The only ruling or comment of the court was as follows:
"The Court: The argument will proceed, and counsel is admonished to keep within the record.
* * * * * *
"The Court: The Court doesn't care to comment on the evidence and is not allowed to. The only thing is you are admonished to keep within the record and the jury will remember the facts as they were testified to."
The prosecutor did not further mention these particular witnesses, but continued his argument as to appellant's activities and drinking during the day. There was no impeachment because, of course, the argument of an attorney is not evidence and the admonition of the court to the effect the jury would consider the facts as testified to was amply appropriate and there was nothing erroneous in the incident. State v. Mundell, 66 Idaho 339 at page 348, 158 P.2d 799.
Appellant's last assignment challenges the sufficiency of the evidence to sustain the verdict. Appellant himself testified he was drinking in the afternoon and early part of the evening.
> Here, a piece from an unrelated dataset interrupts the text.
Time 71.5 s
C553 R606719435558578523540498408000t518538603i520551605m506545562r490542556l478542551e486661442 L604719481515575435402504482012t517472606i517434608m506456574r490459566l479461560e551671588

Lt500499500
There was likewise testimony of others as to his drinking and his apparent condition immediately before and after the accident. He testified that he first saw the parked car off the highway about one hundred or one hundred fifty feet distant, and the other cars approaching; that he put on his brakes and his car went into a skid which he could not control and skidded sideways into the parked car. As stated above, this knocked the standing car some 126 feet, in second gear and with its brakes set, causing it to plunge off the bank into the river and appellant's car went 22 feet before going off the bank. The evidence that the approaching cars dimmed their lights; that there was sufficient room between them and the parked car for appellant's car to pass; the speed of appellant's automobile and the force and result of the impact on the parked car and appellant's car and their respective conditions as shown by the photographic exhibits, and the evidence as to appellant's drinking and condition before and after the accident, all conclusively sustain the verdict. State v. Neil, 58 Idaho 359 at page 370, 74 P.2d 586; State v. Marshall, 61 Idaho 81, 97 P.2d 657; State v. Salhus, 68 Idaho 75 at page 96, 189 P.2d 372, supra; State v. Shaw, 69 Idaho 365, 207 P.2d 540; State v. Ayres, 70 Idaho 18, 211 P.2d 142.
The judgment is affirmed.
PORTER, C.J., and TAYLOR and THOMAS, JJ., concur.
KEETON, J., concurs in the conclusion.